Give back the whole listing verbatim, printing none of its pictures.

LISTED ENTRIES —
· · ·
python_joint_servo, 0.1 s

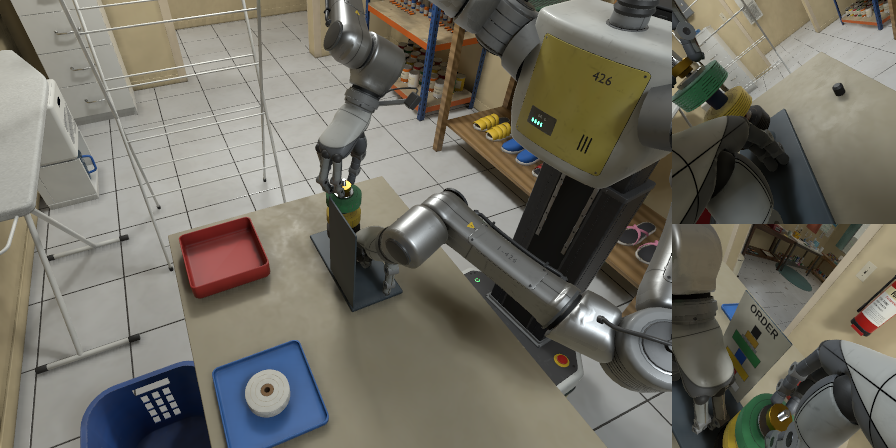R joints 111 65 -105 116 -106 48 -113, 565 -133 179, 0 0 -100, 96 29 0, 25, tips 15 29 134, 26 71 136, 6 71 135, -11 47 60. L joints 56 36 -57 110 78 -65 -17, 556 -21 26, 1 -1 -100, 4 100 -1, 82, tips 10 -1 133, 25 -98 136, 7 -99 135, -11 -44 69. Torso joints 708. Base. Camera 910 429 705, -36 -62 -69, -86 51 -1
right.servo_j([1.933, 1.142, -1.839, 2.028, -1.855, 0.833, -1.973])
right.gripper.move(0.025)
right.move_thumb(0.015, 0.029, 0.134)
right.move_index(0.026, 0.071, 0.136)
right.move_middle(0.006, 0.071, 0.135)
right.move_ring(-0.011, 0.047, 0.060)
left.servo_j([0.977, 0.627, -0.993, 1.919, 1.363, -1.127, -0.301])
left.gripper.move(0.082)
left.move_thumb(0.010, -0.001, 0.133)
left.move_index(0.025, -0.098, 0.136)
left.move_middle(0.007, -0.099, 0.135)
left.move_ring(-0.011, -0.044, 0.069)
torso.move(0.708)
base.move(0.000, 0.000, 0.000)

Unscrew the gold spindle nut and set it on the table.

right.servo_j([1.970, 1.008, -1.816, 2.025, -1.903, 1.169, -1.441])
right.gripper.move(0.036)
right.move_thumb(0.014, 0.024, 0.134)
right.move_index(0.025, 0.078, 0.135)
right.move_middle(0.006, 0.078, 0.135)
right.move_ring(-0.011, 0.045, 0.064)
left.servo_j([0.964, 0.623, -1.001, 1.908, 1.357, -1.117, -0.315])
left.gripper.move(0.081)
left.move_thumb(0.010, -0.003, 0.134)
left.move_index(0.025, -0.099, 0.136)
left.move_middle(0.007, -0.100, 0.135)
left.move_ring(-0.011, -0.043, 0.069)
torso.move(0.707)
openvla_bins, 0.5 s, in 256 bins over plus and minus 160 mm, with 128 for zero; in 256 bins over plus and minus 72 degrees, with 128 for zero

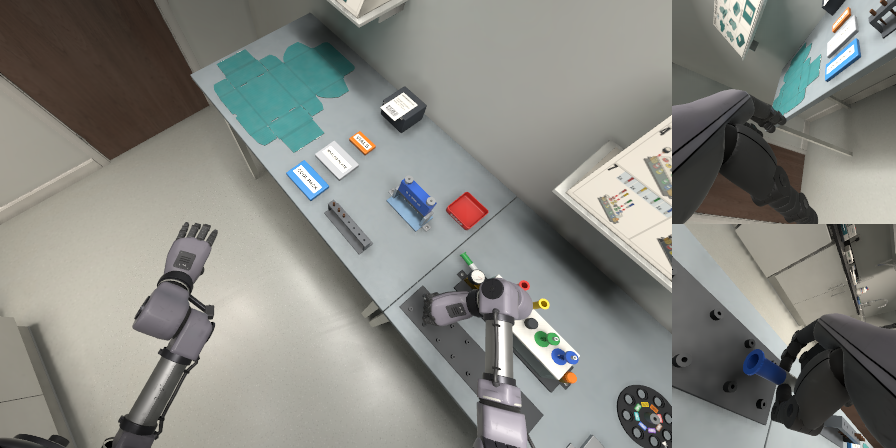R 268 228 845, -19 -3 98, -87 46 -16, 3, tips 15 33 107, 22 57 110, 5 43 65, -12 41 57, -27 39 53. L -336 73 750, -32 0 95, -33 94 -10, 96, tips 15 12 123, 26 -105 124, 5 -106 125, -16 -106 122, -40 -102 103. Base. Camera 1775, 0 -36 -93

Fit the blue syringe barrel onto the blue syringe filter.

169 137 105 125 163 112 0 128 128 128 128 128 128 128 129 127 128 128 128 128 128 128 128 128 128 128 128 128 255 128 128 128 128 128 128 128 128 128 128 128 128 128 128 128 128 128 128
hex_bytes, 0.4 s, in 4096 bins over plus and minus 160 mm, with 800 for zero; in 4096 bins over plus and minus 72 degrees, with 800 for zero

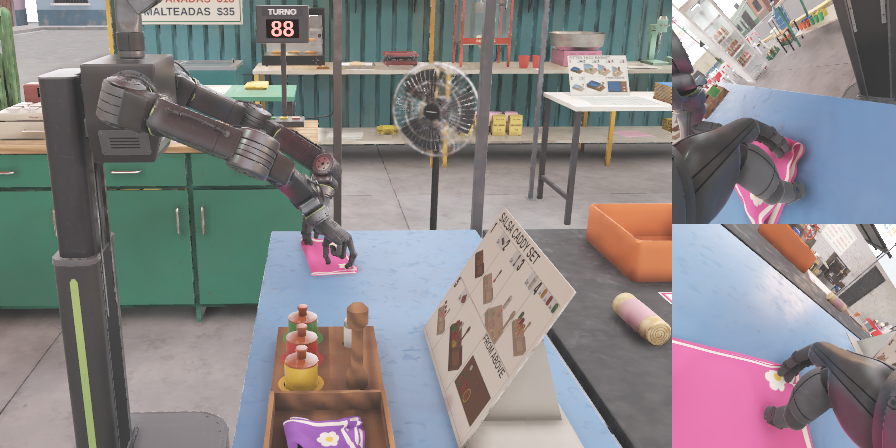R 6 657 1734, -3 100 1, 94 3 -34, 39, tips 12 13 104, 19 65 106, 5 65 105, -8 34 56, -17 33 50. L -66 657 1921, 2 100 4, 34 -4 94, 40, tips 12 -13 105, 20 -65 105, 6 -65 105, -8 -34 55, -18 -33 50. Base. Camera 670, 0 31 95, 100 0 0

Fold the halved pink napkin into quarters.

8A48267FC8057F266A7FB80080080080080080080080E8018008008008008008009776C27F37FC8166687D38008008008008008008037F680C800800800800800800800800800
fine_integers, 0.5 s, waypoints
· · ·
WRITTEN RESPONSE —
python_joint_servo, 0.1 s

R joints 111 65 -105 116 -106 48 -113, 565 -133 179, 0 0 -100, 96 29 0, 25, tips 15 29 134, 26 71 136, 6 71 135, -11 47 60. L joints 56 36 -57 110 78 -65 -17, 556 -21 26, 1 -1 -100, 4 100 -1, 82, tips 10 -1 133, 25 -98 136, 7 -99 135, -11 -44 69. Torso joints 708. Base. Camera 910 429 705, -36 -62 -69, -86 51 -1
right.servo_j([1.933, 1.142, -1.839, 2.028, -1.855, 0.833, -1.973])
right.gripper.move(0.025)
right.move_thumb(0.015, 0.029, 0.134)
right.move_index(0.026, 0.071, 0.136)
right.move_middle(0.006, 0.071, 0.135)
right.move_ring(-0.011, 0.047, 0.060)
left.servo_j([0.977, 0.627, -0.993, 1.919, 1.363, -1.127, -0.301])
left.gripper.move(0.082)
left.move_thumb(0.010, -0.001, 0.133)
left.move_index(0.025, -0.098, 0.136)
left.move_middle(0.007, -0.099, 0.135)
left.move_ring(-0.011, -0.044, 0.069)
torso.move(0.708)
base.move(0.000, 0.000, 0.000)

Unscrew the gold spindle nut and set it on the table.

right.servo_j([1.970, 1.008, -1.816, 2.025, -1.903, 1.169, -1.441])
right.gripper.move(0.036)
right.move_thumb(0.014, 0.024, 0.134)
right.move_index(0.025, 0.078, 0.135)
right.move_middle(0.006, 0.078, 0.135)
right.move_ring(-0.011, 0.045, 0.064)
left.servo_j([0.964, 0.623, -1.001, 1.908, 1.357, -1.117, -0.315])
left.gripper.move(0.081)
left.move_thumb(0.010, -0.003, 0.134)
left.move_index(0.025, -0.099, 0.136)
left.move_middle(0.007, -0.100, 0.135)
left.move_ring(-0.011, -0.043, 0.069)
torso.move(0.707)
openvla_bins, 0.5 s, in 256 bins over plus and minus 160 mm, with 128 for zero; in 256 bins over plus and minus 72 degrees, with 128 for zero

R 268 228 845, -19 -3 98, -87 46 -16, 3, tips 15 33 107, 22 57 110, 5 43 65, -12 41 57, -27 39 53. L -336 73 750, -32 0 95, -33 94 -10, 96, tips 15 12 123, 26 -105 124, 5 -106 125, -16 -106 122, -40 -102 103. Base. Camera 1775, 0 -36 -93

Fit the blue syringe barrel onto the blue syringe filter.

169 137 105 125 163 112 0 128 128 128 128 128 128 128 129 127 128 128 128 128 128 128 128 128 128 128 128 128 255 128 128 128 128 128 128 128 128 128 128 128 128 128 128 128 128 128 128
hex_bytes, 0.4 s, in 4096 bins over plus and minus 160 mm, with 800 for zero; in 4096 bins over plus and minus 72 degrees, with 800 for zero

R 6 657 1734, -3 100 1, 94 3 -34, 39, tips 12 13 104, 19 65 106, 5 65 105, -8 34 56, -17 33 50. L -66 657 1921, 2 100 4, 34 -4 94, 40, tips 12 -13 105, 20 -65 105, 6 -65 105, -8 -34 55, -18 -33 50. Base. Camera 670, 0 31 95, 100 0 0

Fold the halved pink napkin into quarters.

8A48267FC8057F266A7FB80080080080080080080080E8018008008008008008009776C27F37FC8166687D38008008008008008008037F680C800800800800800800800800800
fine_integers, 0.5 s, waypoints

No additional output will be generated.